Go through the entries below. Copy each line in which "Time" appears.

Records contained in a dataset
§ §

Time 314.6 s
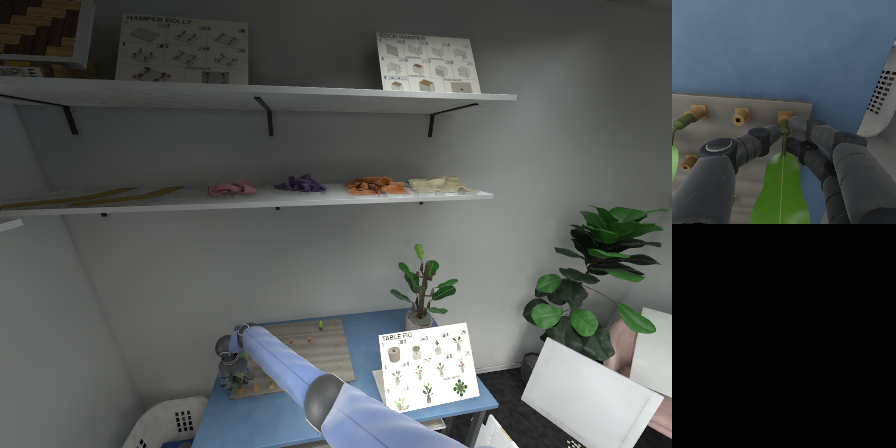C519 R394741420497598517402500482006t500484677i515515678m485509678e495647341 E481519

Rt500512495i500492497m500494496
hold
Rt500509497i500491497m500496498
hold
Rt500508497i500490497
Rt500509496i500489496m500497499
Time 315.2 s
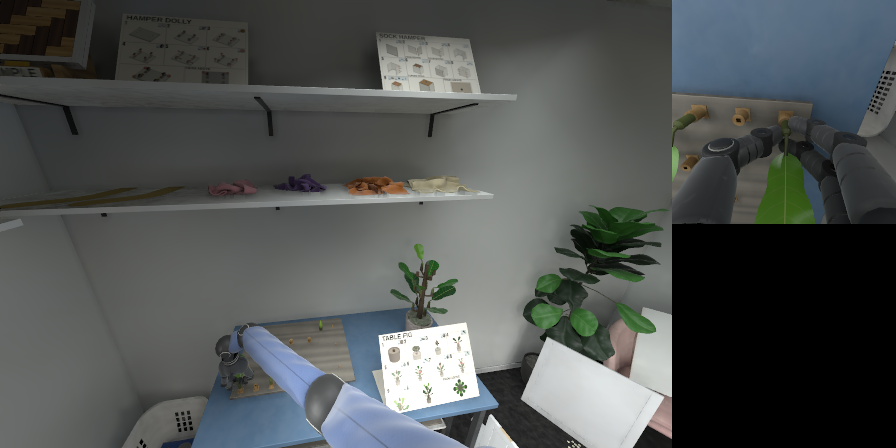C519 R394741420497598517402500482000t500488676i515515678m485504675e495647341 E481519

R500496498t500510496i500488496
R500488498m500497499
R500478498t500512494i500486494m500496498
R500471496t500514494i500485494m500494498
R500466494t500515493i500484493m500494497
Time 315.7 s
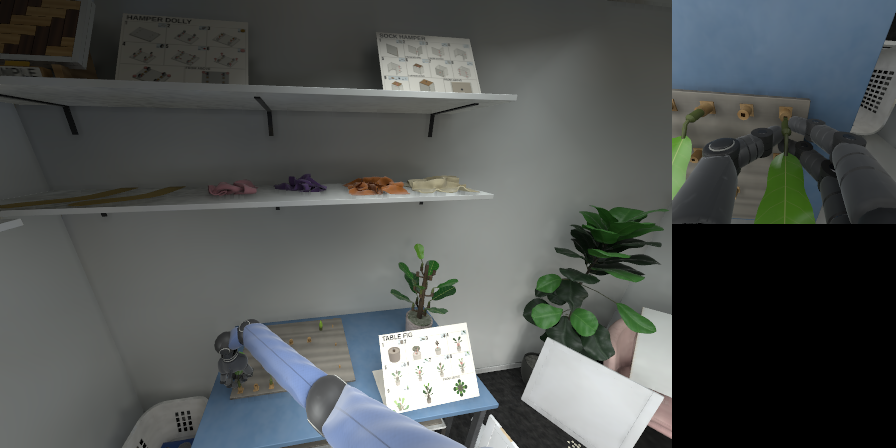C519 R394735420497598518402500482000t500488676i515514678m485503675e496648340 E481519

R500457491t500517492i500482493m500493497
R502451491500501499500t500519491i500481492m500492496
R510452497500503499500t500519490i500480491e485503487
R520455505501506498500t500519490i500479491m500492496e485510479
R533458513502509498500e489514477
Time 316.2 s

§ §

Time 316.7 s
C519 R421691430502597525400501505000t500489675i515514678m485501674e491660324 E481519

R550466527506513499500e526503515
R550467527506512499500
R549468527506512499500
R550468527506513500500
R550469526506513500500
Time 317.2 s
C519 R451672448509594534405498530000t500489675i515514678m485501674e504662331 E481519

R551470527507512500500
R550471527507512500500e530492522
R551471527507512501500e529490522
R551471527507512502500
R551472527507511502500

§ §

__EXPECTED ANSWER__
Time 314.6 s
Time 315.2 s
Time 315.7 s
Time 316.2 s
Time 316.7 s
Time 317.2 s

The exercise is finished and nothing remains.